As the Obama administration made clear today, the United States will work with our Libyan government partners to bring the perpetrators of this despicable act to justice.

This attack underscores the urgency of the work Ambassador Stevens and his colleagues were in Libya to accomplish: to help the Libyan people establish the rule of law, eliminate terrorist networks, and disband militias. As our former colleague Sarah Margon noted last July, disbanding Libya’s militias and establishing a fair and effective justice system remain critical tasks for Libya’s newly elected government and its international supporters.

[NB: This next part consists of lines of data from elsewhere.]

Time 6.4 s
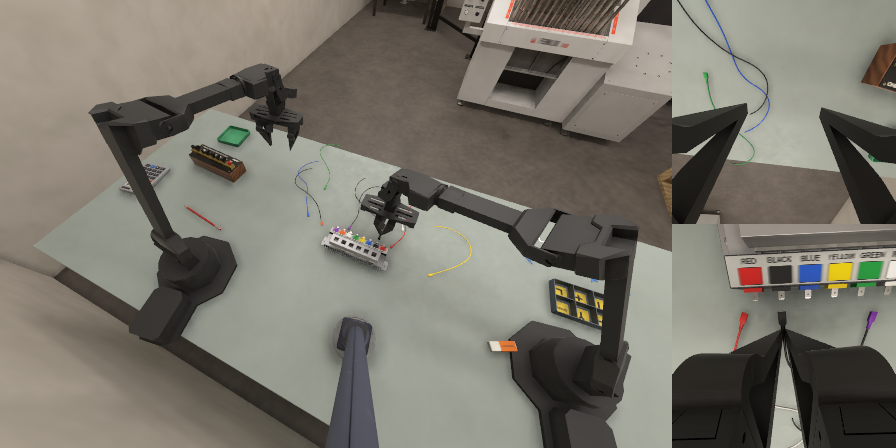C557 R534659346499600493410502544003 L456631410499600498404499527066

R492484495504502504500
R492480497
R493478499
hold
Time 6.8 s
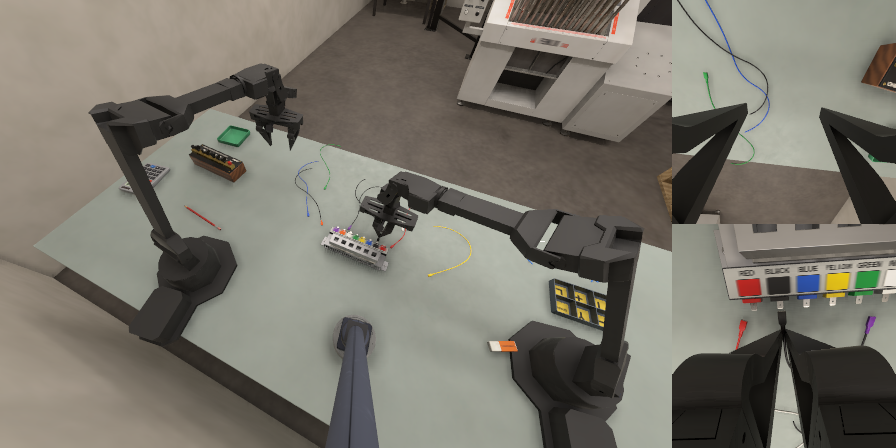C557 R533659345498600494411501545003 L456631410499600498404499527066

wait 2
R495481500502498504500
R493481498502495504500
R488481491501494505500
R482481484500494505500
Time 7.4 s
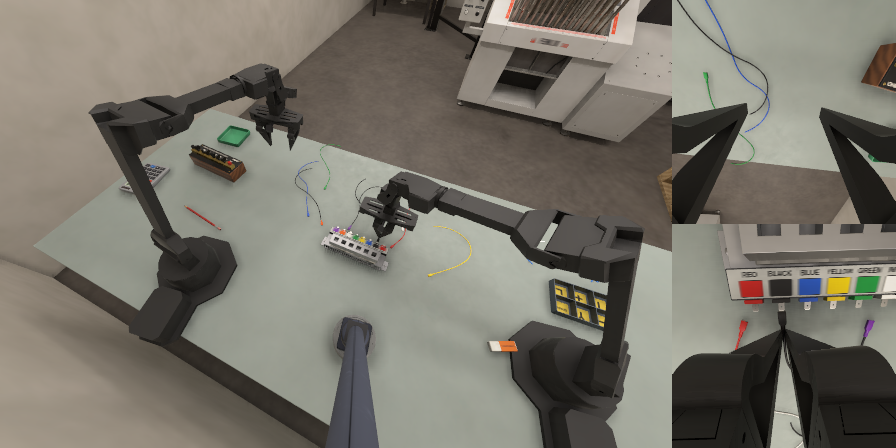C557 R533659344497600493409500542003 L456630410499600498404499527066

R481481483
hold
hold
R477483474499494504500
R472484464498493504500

Libyans remain friendly to the United States, view Al Qaeda and other extremists as a major threats to their country’s future, and want a robust political, economic, and security relationship with the United States and its European allies. For precisely this reason, Ambassador Stevens and his many colleagues on the ground have worked so diligently to forge a strong relationship between the United States and a newly democratic Libya.

Yesterday’s attack reminds us that extremist groups and voices still aim to dominate the ongoing processes of progress and change in the Middle East through violence. American leadership remains essential to ensuring these extremists do not derail the promise of change in the Middle East, and the United States should remain focused on its fundamental support for change and progress in the region as it seeks justice for the murders of Ambassador Stevens and his colleagues.

Brian Katulis is a Senior Fellow at the Center for American Progress who concentrates on Middle East and Central Asian affairs.